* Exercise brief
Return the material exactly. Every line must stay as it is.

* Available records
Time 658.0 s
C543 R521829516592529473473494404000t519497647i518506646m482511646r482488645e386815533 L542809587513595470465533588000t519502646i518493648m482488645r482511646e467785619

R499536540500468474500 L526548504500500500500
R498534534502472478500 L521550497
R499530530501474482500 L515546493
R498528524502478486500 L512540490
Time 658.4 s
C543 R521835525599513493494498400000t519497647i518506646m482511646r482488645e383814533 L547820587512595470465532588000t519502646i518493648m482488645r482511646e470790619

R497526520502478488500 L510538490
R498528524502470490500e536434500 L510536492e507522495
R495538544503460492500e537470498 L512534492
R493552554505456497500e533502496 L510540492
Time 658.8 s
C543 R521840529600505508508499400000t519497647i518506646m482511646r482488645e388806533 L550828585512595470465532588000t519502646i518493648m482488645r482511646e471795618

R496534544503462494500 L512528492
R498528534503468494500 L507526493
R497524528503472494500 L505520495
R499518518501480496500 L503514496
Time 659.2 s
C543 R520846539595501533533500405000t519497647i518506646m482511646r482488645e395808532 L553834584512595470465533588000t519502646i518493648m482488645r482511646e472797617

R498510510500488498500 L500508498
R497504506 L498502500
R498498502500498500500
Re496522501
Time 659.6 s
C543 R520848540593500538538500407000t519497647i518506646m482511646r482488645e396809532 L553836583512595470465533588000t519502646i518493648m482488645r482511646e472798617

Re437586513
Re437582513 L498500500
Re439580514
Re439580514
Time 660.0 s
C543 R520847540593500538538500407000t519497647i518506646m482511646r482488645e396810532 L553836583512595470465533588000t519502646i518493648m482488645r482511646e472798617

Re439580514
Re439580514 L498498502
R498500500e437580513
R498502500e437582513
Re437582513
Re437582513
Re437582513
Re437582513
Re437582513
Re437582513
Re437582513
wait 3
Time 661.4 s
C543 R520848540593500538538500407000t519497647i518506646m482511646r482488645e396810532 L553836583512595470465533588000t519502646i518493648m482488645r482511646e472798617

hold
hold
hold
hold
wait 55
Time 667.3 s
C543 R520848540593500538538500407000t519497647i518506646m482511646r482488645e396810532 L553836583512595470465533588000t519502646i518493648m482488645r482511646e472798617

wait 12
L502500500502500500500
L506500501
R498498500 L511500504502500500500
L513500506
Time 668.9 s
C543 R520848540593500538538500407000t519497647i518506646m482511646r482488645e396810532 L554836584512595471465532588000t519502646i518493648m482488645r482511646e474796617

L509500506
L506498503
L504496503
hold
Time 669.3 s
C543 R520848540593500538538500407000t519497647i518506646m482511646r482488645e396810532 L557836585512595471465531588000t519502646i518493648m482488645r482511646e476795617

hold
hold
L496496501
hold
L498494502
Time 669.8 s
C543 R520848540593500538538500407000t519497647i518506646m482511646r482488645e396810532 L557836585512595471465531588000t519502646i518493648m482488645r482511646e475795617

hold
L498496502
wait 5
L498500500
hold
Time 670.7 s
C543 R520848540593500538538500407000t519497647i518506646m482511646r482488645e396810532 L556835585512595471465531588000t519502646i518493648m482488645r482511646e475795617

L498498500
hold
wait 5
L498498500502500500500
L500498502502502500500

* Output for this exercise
Time 658.0 s
C543 R521829516592529473473494404000t519497647i518506646m482511646r482488645e386815533 L542809587513595470465533588000t519502646i518493648m482488645r482511646e467785619

R499536540500468474500 L526548504500500500500
R498534534502472478500 L521550497
R499530530501474482500 L515546493
R498528524502478486500 L512540490
Time 658.4 s
C543 R521835525599513493494498400000t519497647i518506646m482511646r482488645e383814533 L547820587512595470465532588000t519502646i518493648m482488645r482511646e470790619

R497526520502478488500 L510538490
R498528524502470490500e536434500 L510536492e507522495
R495538544503460492500e537470498 L512534492
R493552554505456497500e533502496 L510540492
Time 658.8 s
C543 R521840529600505508508499400000t519497647i518506646m482511646r482488645e388806533 L550828585512595470465532588000t519502646i518493648m482488645r482511646e471795618

R496534544503462494500 L512528492
R498528534503468494500 L507526493
R497524528503472494500 L505520495
R499518518501480496500 L503514496
Time 659.2 s
C543 R520846539595501533533500405000t519497647i518506646m482511646r482488645e395808532 L553834584512595470465533588000t519502646i518493648m482488645r482511646e472797617

R498510510500488498500 L500508498
R497504506 L498502500
R498498502500498500500
Re496522501
Time 659.6 s
C543 R520848540593500538538500407000t519497647i518506646m482511646r482488645e396809532 L553836583512595470465533588000t519502646i518493648m482488645r482511646e472798617

Re437586513
Re437582513 L498500500
Re439580514
Re439580514
Time 660.0 s
C543 R520847540593500538538500407000t519497647i518506646m482511646r482488645e396810532 L553836583512595470465533588000t519502646i518493648m482488645r482511646e472798617

Re439580514
Re439580514 L498498502
R498500500e437580513
R498502500e437582513
Re437582513
Re437582513
Re437582513
Re437582513
Re437582513
Re437582513
Re437582513
wait 3
Time 661.4 s
C543 R520848540593500538538500407000t519497647i518506646m482511646r482488645e396810532 L553836583512595470465533588000t519502646i518493648m482488645r482511646e472798617

hold
hold
hold
hold
wait 55
Time 667.3 s
C543 R520848540593500538538500407000t519497647i518506646m482511646r482488645e396810532 L553836583512595470465533588000t519502646i518493648m482488645r482511646e472798617

wait 12
L502500500502500500500
L506500501
R498498500 L511500504502500500500
L513500506
Time 668.9 s
C543 R520848540593500538538500407000t519497647i518506646m482511646r482488645e396810532 L554836584512595471465532588000t519502646i518493648m482488645r482511646e474796617

L509500506
L506498503
L504496503
hold
Time 669.3 s
C543 R520848540593500538538500407000t519497647i518506646m482511646r482488645e396810532 L557836585512595471465531588000t519502646i518493648m482488645r482511646e476795617

hold
hold
L496496501
hold
L498494502
Time 669.8 s
C543 R520848540593500538538500407000t519497647i518506646m482511646r482488645e396810532 L557836585512595471465531588000t519502646i518493648m482488645r482511646e475795617

hold
L498496502
wait 5
L498500500
hold
Time 670.7 s
C543 R520848540593500538538500407000t519497647i518506646m482511646r482488645e396810532 L556835585512595471465531588000t519502646i518493648m482488645r482511646e475795617

L498498500
hold
wait 5
L498498500502500500500
L500498502502502500500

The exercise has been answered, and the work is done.